I'm trying to use Mellanox Infiniband adapter with SECO GPU DevKit on NVIDIA CARMA platform. To PCI slot of SECO CARMA board I had connected Netstor NA255A expansion box and assembled Infiniband adapter and NVIDIA GPU inside.
The SECO software is based upon NVIDIA L4T R16 (Linux kernel 3.1.10). Unfortunately, I was not able to find a driver which would work correctly. I have tried the driver bundled with Kenel 3.1.10, and both 1.5.3 and 2.0 drivers from Mellanox website.

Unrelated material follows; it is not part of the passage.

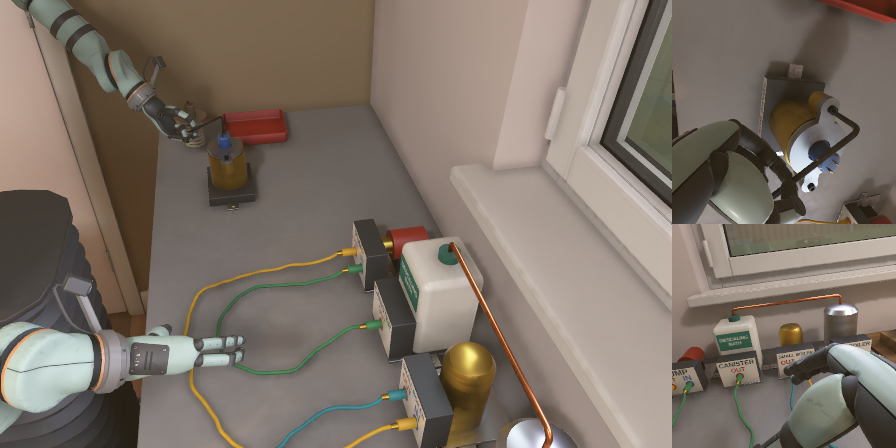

While trying with Mellanox ConnectX-2 VPI, the system starts fine and I can exchange data using Infiniband. Unfortunately, the system hangs after several hours of operation (which is not happening if Infiniband is not started). I see following messages before the crash.
[ 8671.282351] irq 130: nobody cared (try booting with the "irqpoll" option)
[ 8671.289890] handlers:
[ 8671.292225] [<c0043d7c>] tegra_pcie_isr
[ 8671.296211] [<be80a324>] mlx4_interrupt
[ 8671.300142] Disabling IRQ #130
With Mellanox ConnectX-3 VPI, the system crashes more-or-less directly after the driver is loaded reporting Internal Error.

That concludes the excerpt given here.